A suite of models for studying the dynamics of ice sheets, ice caps and glaciers
A variety of numerical models are needed to study the terrestrial ice masses of the world. The large ice sheets of Greenland and Antarctica are most efficiently modelled using fairly simple models of their internal mechanics (often called zero-order models), which are appropriate at spatial resolutions of 20 km and (in comparison to the models discussed below) are (relatively) computationally undemanding. These models are inappropriate at finer spatial scales (smaller ice caps and glaciers) and where basal slip is important (ice shelves and ice streams). The large ice shelves which fringe Antarctica are modelled using first-order models which incorporate longitudinal stresses. In this case, a further simplifying assumption is made that vertical shear is unimportant (because the underlying ocean does not exert a traction).
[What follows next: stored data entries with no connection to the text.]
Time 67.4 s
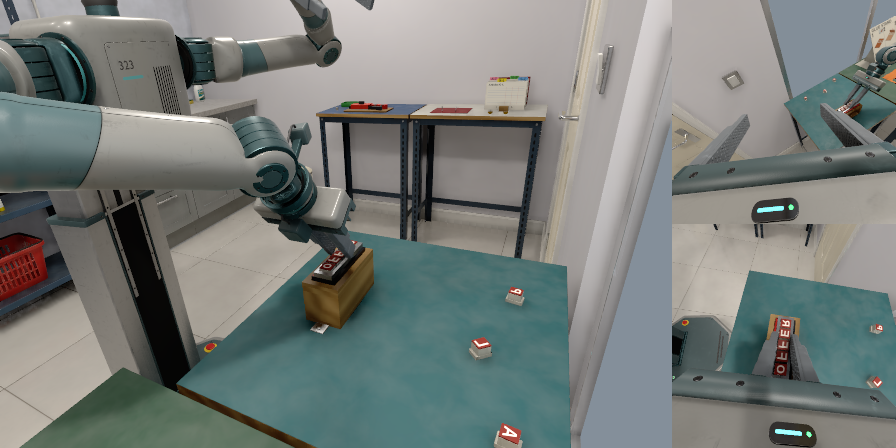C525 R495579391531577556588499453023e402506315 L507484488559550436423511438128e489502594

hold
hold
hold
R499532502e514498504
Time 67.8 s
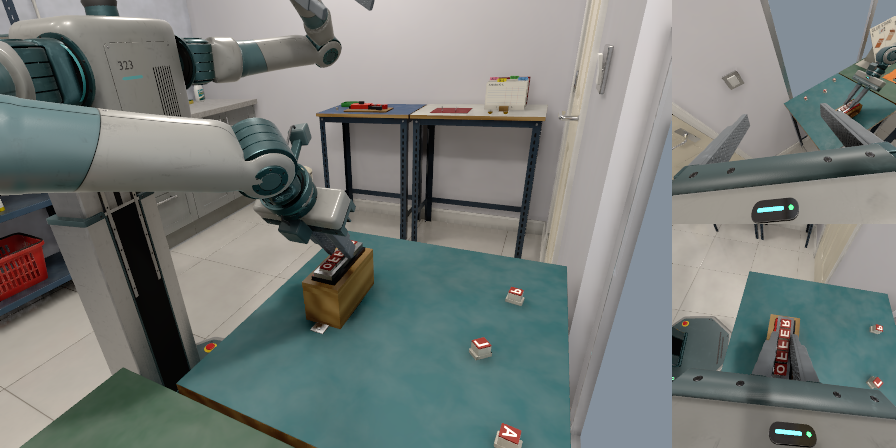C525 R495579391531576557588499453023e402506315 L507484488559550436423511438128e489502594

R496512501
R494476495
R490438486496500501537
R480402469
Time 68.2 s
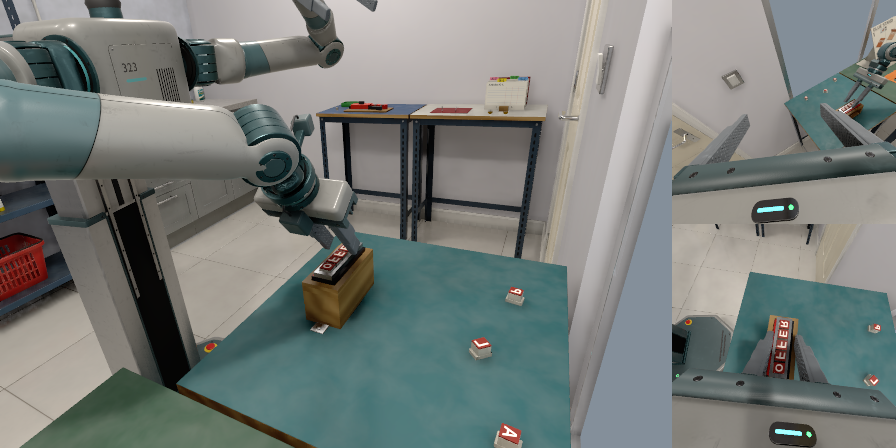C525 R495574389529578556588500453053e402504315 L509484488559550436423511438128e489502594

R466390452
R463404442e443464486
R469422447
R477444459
Similar models are required in the study of ice streams and smaller ice masses, however in these cases vertical shearing cannot be ignored and the vertical variation of all stress components must be considered.
Numerical models of terrestrial ice masses comprise the following components:
| 1 | The prognostic equation for ice thickness evolution incorporating net addition and loss to the ice mass, as well as internal flow. |
| 2 | The prognostic evolution for internal temperature evolution incorporating diffusion, advection, dissipation and geothermal heat input. |
| 3 | One of a series of increasingly complex models of the internal stress distribution within the ice mass (see above). |
| 4 | Rheological models relating the strain rate of ice to the internal stress regime of the ice mass, which are typically based on the Glen flow law, as well as relationships between the viscosity of ice and its temperature. |
| 5 | One of a series of increasingly complex models predicting mass gain via the accumulation of snow, and mass loss via the ablation of ice and snow. |
| 6 | Models concerning the underlying substrate, its hydrology and the way in which it interacts with the overlying ice mass. |
Large-scale numerical models of the Greenland and Antarctic Ice Sheets (including fringing ice shelves) are currently available to the group. Higher-order models of ice flow are actively being developed (a transect model already exists). The objectives of this project are to:
| 1 | Implement parallel versions of large-scale numerical models of the Greenland and Antarctic Ice Sheets. |
| 2 | Develop a higher-order model of ice flow suitable for the study of ice caps and glaciers, as well as regional studies of the Greenland and Antarctic Ice Sheets. |
| 3 | Trial the application of this model using the Pine Island basin, West Antarctica. |
| 4 | Develop a methodology for the use of satellite data (in particular, interferometric SAR ice-surface velocities) to constrain higher-orders of ice flow. |